Password protecting Settings manager in XFCE

Hi all,

I am using opensuse 13.1 with XFCE DE. I want to password protect a Settings Manager for all the users. Is there a way to do it. Please suggest me the way to do it.

Thanks.

You’ll need to describe exactly what you want to do, not ask a general question.

A general answer to your general question…
It’s probably possible, but “it depends.” Especially in Linux, a GUI Manager is usually only a frontend to functionality still accessible “the old way” using CLI. So, password protecting the “Manager” won’t stop anyone but the most newbie and unresourceful.

There are various ways to apply security either at the file level or app level, usually configurable to be applied to User and Group accounts.

TSU

Sorry for the delayed reply.

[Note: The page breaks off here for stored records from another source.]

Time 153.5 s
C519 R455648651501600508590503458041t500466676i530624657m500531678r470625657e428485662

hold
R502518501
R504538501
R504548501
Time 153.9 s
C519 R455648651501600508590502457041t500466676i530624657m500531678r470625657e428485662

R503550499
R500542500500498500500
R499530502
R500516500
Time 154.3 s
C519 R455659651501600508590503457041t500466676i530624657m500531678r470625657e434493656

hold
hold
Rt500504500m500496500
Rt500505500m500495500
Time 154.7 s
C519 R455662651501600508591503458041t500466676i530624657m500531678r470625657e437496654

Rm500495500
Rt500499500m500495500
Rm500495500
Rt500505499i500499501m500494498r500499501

Whenever I try to launch the settings manager it should be asking the password.

Why?

The changes you make affect only you. There’s no need to require a password.

In my company multiple users use the same computer in different shifts. So I don’t want the users to access settings manager.

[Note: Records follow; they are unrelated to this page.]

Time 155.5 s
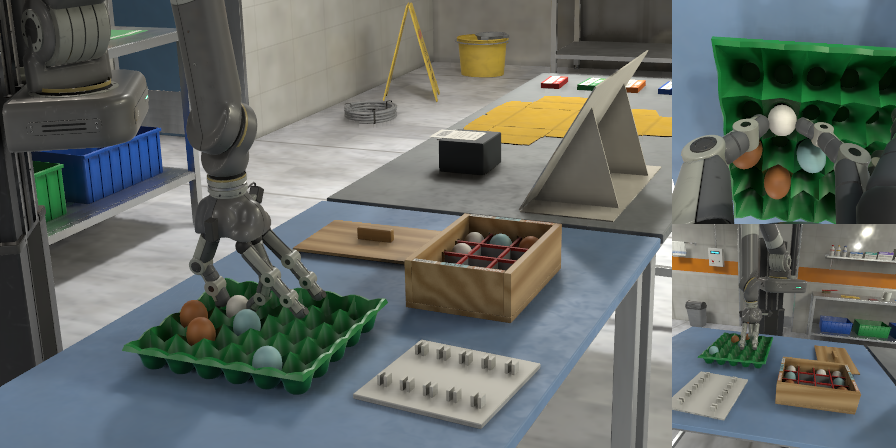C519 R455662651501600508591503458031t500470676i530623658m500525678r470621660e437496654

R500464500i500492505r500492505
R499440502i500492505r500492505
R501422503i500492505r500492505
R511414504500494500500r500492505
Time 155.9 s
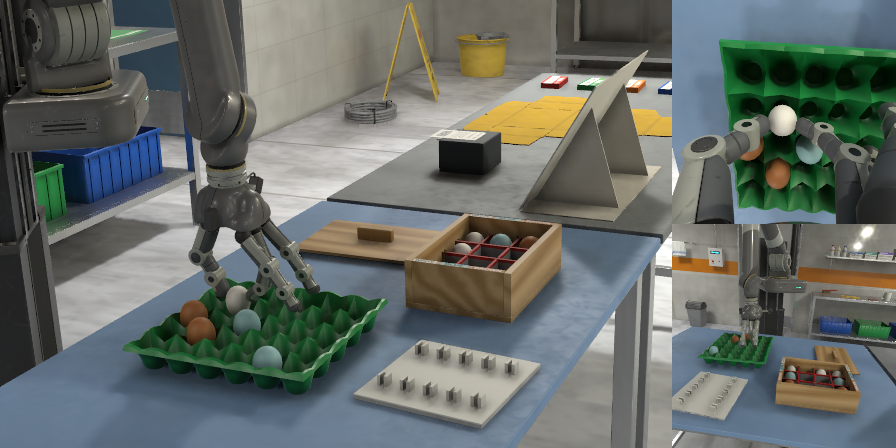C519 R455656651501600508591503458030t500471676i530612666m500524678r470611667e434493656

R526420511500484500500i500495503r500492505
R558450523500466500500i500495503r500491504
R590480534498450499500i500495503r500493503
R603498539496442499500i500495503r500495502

When they are realy different users, they can’t change the settngs of other users.

When they are in fact perrsons using the same username/password, you are on the wrong path. Every person should have his/her own username (userid) and password and never log in with an other person’s credentials. That is where al security in Unix/Linux is based on, including the impossibillity to change someone else’s settings.

Thanks for the info. But I don’t want users to change startup programs and resolution etc.

XFCE I don’t know

Then change the owner ship of the settings files. Say it is a KDE desktop sett it up then change ownership of ~/.kde4 to root. copy this to all users you want to lock. Note it may make some config programs crash if a change is attempted.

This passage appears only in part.